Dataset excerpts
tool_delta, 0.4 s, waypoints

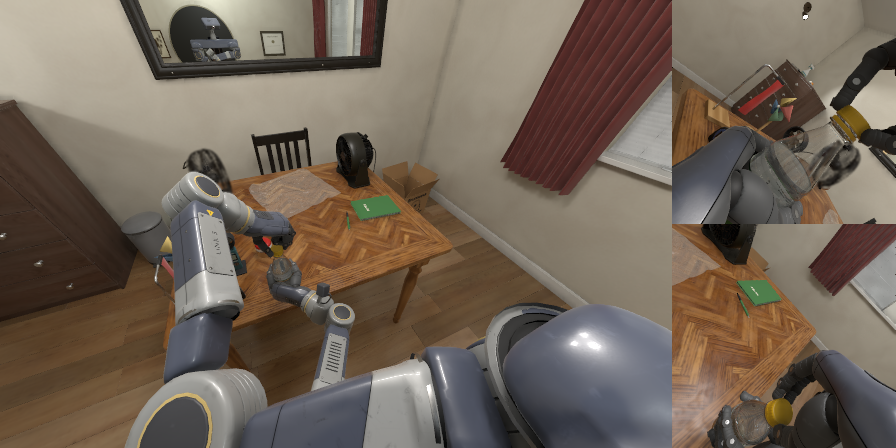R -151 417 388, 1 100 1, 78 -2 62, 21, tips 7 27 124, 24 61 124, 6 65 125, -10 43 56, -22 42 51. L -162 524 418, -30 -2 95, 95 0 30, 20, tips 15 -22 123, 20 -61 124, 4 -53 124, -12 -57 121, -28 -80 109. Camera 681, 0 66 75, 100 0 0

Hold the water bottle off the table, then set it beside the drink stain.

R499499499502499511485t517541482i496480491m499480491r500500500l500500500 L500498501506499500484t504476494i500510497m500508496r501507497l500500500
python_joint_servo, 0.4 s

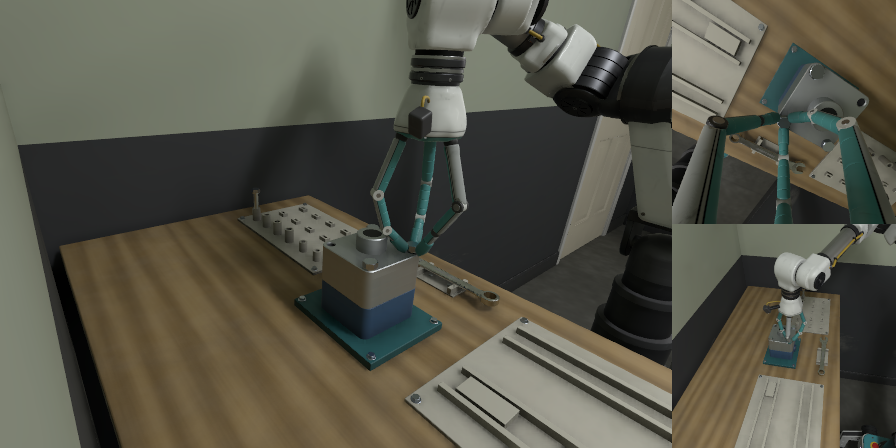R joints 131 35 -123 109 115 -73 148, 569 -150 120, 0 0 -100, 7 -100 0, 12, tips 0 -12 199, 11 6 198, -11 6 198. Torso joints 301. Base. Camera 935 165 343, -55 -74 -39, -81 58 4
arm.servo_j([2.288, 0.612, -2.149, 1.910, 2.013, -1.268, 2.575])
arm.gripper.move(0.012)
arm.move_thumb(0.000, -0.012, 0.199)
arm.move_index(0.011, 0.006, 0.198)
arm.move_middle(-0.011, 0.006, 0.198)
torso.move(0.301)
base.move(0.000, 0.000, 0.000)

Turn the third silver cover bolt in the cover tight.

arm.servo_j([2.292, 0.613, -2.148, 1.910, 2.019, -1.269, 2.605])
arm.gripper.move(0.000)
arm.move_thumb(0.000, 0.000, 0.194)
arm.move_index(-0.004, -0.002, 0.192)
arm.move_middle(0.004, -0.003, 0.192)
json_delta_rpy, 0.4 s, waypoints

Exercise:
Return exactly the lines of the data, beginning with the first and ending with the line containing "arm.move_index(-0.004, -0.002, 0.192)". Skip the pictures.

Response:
tool_delta, 0.4 s, waypoints

R -151 417 388, 1 100 1, 78 -2 62, 21, tips 7 27 124, 24 61 124, 6 65 125, -10 43 56, -22 42 51. L -162 524 418, -30 -2 95, 95 0 30, 20, tips 15 -22 123, 20 -61 124, 4 -53 124, -12 -57 121, -28 -80 109. Camera 681, 0 66 75, 100 0 0

Hold the water bottle off the table, then set it beside the drink stain.

R499499499502499511485t517541482i496480491m499480491r500500500l500500500 L500498501506499500484t504476494i500510497m500508496r501507497l500500500
python_joint_servo, 0.4 s

R joints 131 35 -123 109 115 -73 148, 569 -150 120, 0 0 -100, 7 -100 0, 12, tips 0 -12 199, 11 6 198, -11 6 198. Torso joints 301. Base. Camera 935 165 343, -55 -74 -39, -81 58 4
arm.servo_j([2.288, 0.612, -2.149, 1.910, 2.013, -1.268, 2.575])
arm.gripper.move(0.012)
arm.move_thumb(0.000, -0.012, 0.199)
arm.move_index(0.011, 0.006, 0.198)
arm.move_middle(-0.011, 0.006, 0.198)
torso.move(0.301)
base.move(0.000, 0.000, 0.000)

Turn the third silver cover bolt in the cover tight.

arm.servo_j([2.292, 0.613, -2.148, 1.910, 2.019, -1.269, 2.605])
arm.gripper.move(0.000)
arm.move_thumb(0.000, 0.000, 0.194)
arm.move_index(-0.004, -0.002, 0.192)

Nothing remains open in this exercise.